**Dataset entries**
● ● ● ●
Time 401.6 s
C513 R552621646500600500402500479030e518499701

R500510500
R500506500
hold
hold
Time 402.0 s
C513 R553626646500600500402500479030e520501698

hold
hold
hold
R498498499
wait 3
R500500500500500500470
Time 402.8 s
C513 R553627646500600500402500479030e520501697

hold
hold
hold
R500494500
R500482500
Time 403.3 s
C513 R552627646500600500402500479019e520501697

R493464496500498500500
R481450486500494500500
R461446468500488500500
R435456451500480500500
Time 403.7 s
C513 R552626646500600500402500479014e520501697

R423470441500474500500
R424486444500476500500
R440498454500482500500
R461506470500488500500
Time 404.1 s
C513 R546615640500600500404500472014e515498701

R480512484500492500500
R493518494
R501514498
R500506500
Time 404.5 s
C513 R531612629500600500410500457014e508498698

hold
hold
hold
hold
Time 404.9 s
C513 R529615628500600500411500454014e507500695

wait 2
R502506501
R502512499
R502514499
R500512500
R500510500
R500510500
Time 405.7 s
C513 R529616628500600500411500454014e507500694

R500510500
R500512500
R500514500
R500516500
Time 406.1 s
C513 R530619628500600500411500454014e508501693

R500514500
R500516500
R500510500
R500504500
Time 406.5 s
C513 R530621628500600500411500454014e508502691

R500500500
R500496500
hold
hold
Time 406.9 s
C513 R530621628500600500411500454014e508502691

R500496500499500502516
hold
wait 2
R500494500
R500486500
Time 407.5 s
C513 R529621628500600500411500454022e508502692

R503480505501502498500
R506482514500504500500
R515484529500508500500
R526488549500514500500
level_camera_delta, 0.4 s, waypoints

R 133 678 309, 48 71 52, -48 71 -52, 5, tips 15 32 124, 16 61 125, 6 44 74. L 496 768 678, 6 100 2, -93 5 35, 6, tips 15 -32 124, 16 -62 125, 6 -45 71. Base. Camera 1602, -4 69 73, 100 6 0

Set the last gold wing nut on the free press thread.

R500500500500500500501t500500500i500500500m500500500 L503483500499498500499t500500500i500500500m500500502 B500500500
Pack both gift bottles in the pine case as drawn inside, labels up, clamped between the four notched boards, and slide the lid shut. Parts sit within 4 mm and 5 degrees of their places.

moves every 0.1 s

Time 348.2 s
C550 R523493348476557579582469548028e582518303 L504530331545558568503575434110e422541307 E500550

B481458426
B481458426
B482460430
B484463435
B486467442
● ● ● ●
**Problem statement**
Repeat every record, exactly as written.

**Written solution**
Time 401.6 s
C513 R552621646500600500402500479030e518499701

R500510500
R500506500
hold
hold
Time 402.0 s
C513 R553626646500600500402500479030e520501698

hold
hold
hold
R498498499
wait 3
R500500500500500500470
Time 402.8 s
C513 R553627646500600500402500479030e520501697

hold
hold
hold
R500494500
R500482500
Time 403.3 s
C513 R552627646500600500402500479019e520501697

R493464496500498500500
R481450486500494500500
R461446468500488500500
R435456451500480500500
Time 403.7 s
C513 R552626646500600500402500479014e520501697

R423470441500474500500
R424486444500476500500
R440498454500482500500
R461506470500488500500
Time 404.1 s
C513 R546615640500600500404500472014e515498701

R480512484500492500500
R493518494
R501514498
R500506500
Time 404.5 s
C513 R531612629500600500410500457014e508498698

hold
hold
hold
hold
Time 404.9 s
C513 R529615628500600500411500454014e507500695

wait 2
R502506501
R502512499
R502514499
R500512500
R500510500
R500510500
Time 405.7 s
C513 R529616628500600500411500454014e507500694

R500510500
R500512500
R500514500
R500516500
Time 406.1 s
C513 R530619628500600500411500454014e508501693

R500514500
R500516500
R500510500
R500504500
Time 406.5 s
C513 R530621628500600500411500454014e508502691

R500500500
R500496500
hold
hold
Time 406.9 s
C513 R530621628500600500411500454014e508502691

R500496500499500502516
hold
wait 2
R500494500
R500486500
Time 407.5 s
C513 R529621628500600500411500454022e508502692

R503480505501502498500
R506482514500504500500
R515484529500508500500
R526488549500514500500
level_camera_delta, 0.4 s, waypoints

R 133 678 309, 48 71 52, -48 71 -52, 5, tips 15 32 124, 16 61 125, 6 44 74. L 496 768 678, 6 100 2, -93 5 35, 6, tips 15 -32 124, 16 -62 125, 6 -45 71. Base. Camera 1602, -4 69 73, 100 6 0

Set the last gold wing nut on the free press thread.

R500500500500500500501t500500500i500500500m500500500 L503483500499498500499t500500500i500500500m500500502 B500500500
Pack both gift bottles in the pine case as drawn inside, labels up, clamped between the four notched boards, and slide the lid shut. Parts sit within 4 mm and 5 degrees of their places.

moves every 0.1 s

Time 348.2 s
C550 R523493348476557579582469548028e582518303 L504530331545558568503575434110e422541307 E500550

B481458426
B481458426
B482460430
B484463435
B486467442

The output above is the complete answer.